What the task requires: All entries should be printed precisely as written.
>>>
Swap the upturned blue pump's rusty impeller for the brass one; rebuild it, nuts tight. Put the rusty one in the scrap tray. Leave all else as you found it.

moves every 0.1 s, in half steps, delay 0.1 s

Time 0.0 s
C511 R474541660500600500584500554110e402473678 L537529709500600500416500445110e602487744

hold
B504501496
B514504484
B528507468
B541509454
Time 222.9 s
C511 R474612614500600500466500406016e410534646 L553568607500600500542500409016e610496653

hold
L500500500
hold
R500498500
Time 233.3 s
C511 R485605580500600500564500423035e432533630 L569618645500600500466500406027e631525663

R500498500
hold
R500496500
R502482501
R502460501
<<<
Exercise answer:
Swap the upturned blue pump's rusty impeller for the brass one; rebuild it, nuts tight. Put the rusty one in the scrap tray. Leave all else as you found it.

moves every 0.1 s, in half steps, delay 0.1 s

Time 0.0 s
C511 R474541660500600500584500554110e402473678 L537529709500600500416500445110e602487744

hold
B504501496
B514504484
B528507468
B541509454
Time 222.9 s
C511 R474612614500600500466500406016e410534646 L553568607500600500542500409016e610496653

hold
L500500500
hold
R500498500
Time 233.3 s
C511 R485605580500600500564500423035e432533630 L569618645500600500466500406027e631525663

R500498500
hold
R500496500
R502482501
R502460501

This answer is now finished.